Microstructures and Piezoelectric Properties of Microwave-Sintered Pb(Mn1/3Nb2/3)0.1Zr0.52Ti0.38O3 Ceramics

Abstract

In this work, we study the microstructural modifications and the electrical properties of Pb(Mn1/3Nb2/3)0.1Zr0.52Ti0.38O3 + 1.5 wt% PbO (PMNZT) ceramics processed using microwave sintering (MS) and conventional sintering (CS) techniques. Dielectric and piezoelectric properties were evaluated via an impedance/gain phase analyzer and the corresponding microstructures were examined using transmission electron microscopy (TEM).

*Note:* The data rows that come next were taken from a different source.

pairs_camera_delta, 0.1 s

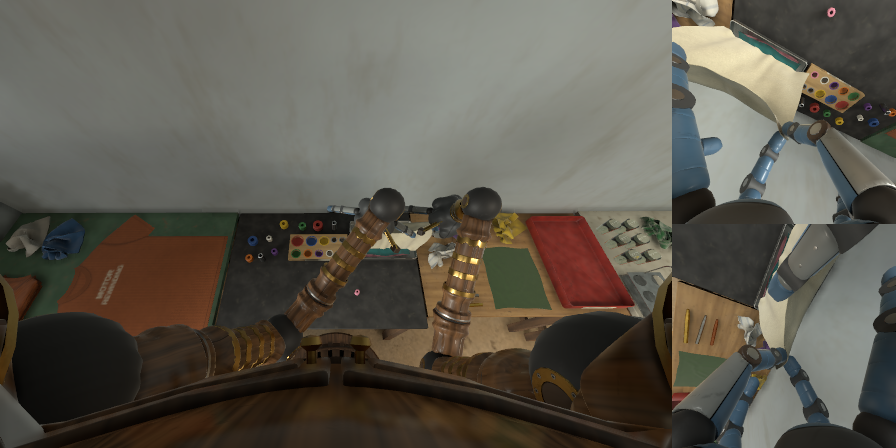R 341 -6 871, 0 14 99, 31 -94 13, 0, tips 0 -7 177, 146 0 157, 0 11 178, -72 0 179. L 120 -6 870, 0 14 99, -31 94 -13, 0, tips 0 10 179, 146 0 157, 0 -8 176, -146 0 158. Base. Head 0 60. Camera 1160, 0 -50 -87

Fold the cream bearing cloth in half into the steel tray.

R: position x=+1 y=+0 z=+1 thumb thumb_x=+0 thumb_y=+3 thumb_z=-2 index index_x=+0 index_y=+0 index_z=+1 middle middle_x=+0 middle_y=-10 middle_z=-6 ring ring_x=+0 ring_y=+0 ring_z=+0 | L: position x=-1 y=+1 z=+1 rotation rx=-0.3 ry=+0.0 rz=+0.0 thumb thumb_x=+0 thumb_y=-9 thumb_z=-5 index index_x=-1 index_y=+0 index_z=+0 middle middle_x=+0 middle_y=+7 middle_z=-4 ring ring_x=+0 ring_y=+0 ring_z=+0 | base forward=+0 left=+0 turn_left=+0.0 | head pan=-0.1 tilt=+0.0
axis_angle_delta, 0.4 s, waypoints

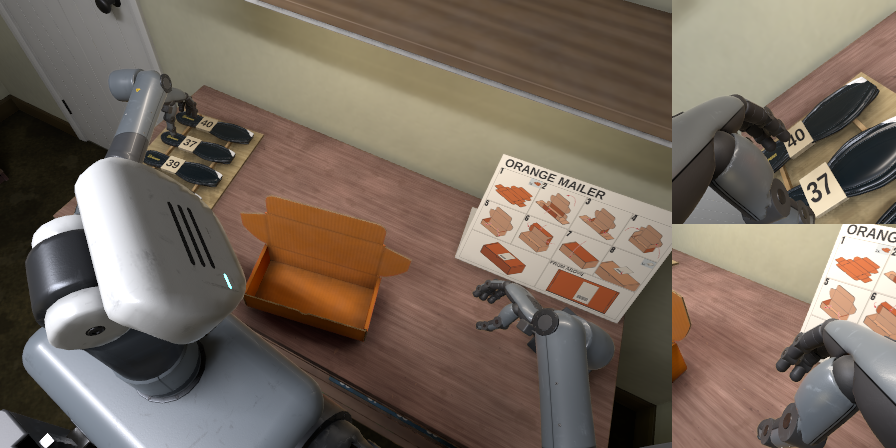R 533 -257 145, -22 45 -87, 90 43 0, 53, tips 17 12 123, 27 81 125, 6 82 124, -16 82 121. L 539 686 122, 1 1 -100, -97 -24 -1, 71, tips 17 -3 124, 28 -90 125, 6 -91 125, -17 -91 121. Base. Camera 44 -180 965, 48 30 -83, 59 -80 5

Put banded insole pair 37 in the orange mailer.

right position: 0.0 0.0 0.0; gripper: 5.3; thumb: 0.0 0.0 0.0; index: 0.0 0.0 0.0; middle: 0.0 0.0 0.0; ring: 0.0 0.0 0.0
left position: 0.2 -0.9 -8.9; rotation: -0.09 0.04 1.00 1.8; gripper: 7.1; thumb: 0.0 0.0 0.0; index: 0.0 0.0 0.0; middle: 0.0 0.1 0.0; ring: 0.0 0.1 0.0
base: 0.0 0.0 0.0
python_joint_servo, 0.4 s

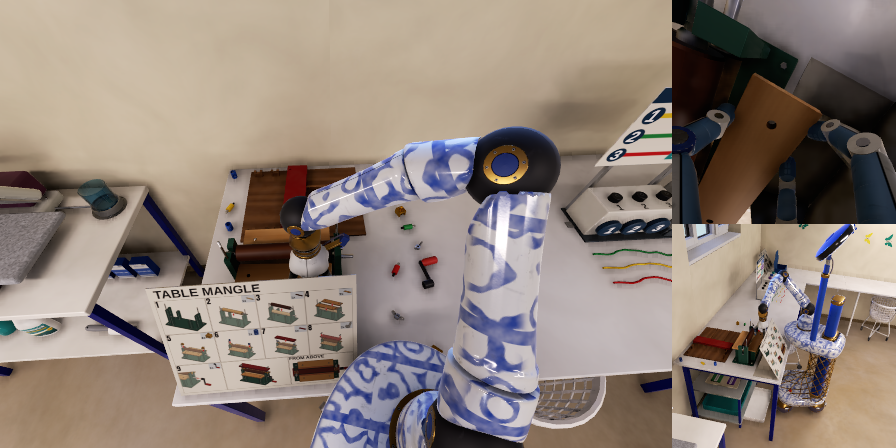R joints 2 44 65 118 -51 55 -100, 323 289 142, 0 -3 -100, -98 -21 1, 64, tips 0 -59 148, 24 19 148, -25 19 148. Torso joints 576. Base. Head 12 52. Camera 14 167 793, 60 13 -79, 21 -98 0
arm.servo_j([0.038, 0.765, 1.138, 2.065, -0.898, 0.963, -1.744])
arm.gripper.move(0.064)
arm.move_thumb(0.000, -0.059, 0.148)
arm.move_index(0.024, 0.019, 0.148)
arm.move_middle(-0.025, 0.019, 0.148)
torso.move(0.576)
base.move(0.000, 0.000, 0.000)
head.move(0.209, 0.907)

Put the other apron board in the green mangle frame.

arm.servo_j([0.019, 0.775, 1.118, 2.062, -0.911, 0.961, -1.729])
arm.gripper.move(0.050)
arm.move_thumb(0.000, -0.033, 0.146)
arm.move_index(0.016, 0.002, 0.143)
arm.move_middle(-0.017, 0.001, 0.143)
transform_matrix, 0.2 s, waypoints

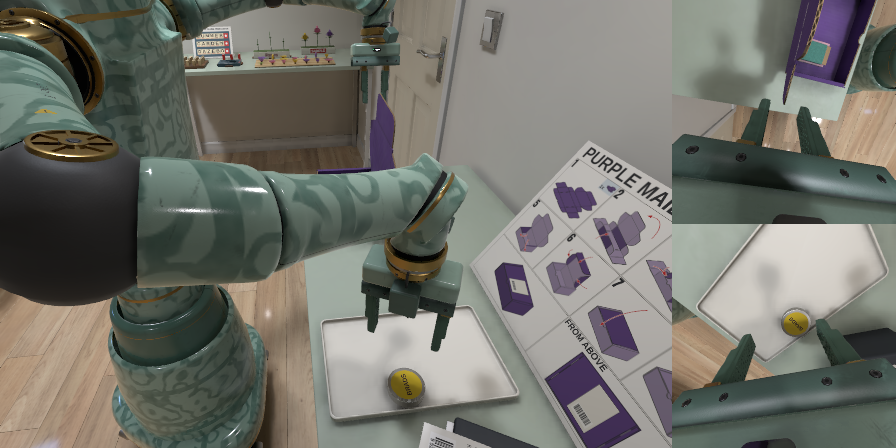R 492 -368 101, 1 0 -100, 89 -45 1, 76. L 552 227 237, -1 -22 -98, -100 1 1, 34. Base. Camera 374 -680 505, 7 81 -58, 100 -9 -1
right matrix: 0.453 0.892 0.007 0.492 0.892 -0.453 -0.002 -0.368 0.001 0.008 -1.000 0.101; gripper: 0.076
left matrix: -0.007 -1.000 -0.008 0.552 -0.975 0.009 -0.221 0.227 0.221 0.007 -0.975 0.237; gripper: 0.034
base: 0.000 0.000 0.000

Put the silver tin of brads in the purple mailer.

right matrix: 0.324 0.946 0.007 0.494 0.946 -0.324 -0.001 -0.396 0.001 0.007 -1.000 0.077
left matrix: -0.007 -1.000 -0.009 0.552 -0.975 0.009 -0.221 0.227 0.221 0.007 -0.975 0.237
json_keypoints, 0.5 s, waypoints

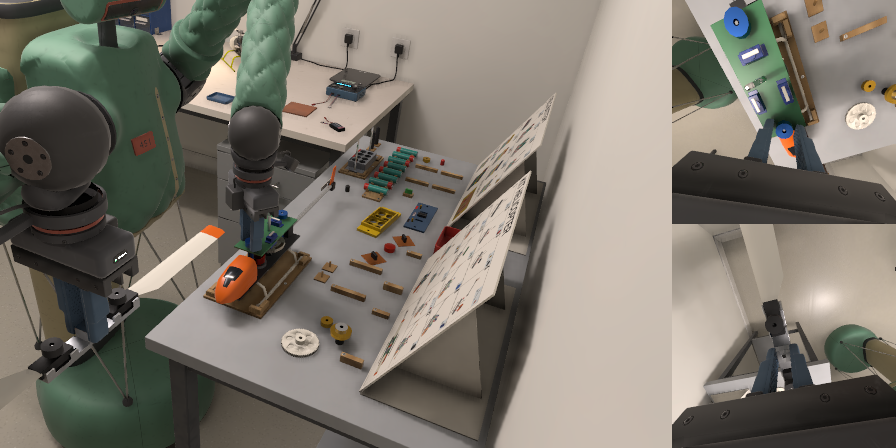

The experimental results imply that smaller grain size and less loss of PbO obtained for specimens using MS process. The MS specimens (1200°C-15 min) show the remanent polarization (Pr) of 24.1 μC/cm2, coercive field (Ec) of 15.2 kV/cm, dielectric constants (ϵr) of 432 and electromechanical coupling coefficient (kp) of 0.47, which are superior to CS specimens (1200°C-2 h) with Pr = 19.5 μC/cm2, Ec = 16.1 kV/cm, ϵr = 395 and kp = 0.45. The results revealed that the MS process shows capability of fabrication of good quality PMNZT ceramics with advantages of lowing process temperature and shorten process time. TEM investigations of MS specimens show that smaller grain size and simpler domain arrangements exist inside the specimens. From the energy aspect, the domain structure in piezoelectric ceramics below the temperature of a ferroelectric structural phase transformation is a result of energy minimization. Homogeneous elastic strain energy is reduced at the expense of domain boundary energy during the phase transformation. Density of domain boundaries, 71° (109°) domains in particular, depends on and increases with the grain size. Base on the above argument, therefore, CS specimens exhibit more complicated domain arrangements because they possess larger grain size than MS specimens do. The microstructural investigations suggest that the electrical property difference is intimately related to different sintering methods since the complicated domain arrangements could hinder domain moving and deteriorate electrical performance. In addition, the microstructural characteristics in both MS and CS specimens will be discussed further in the context.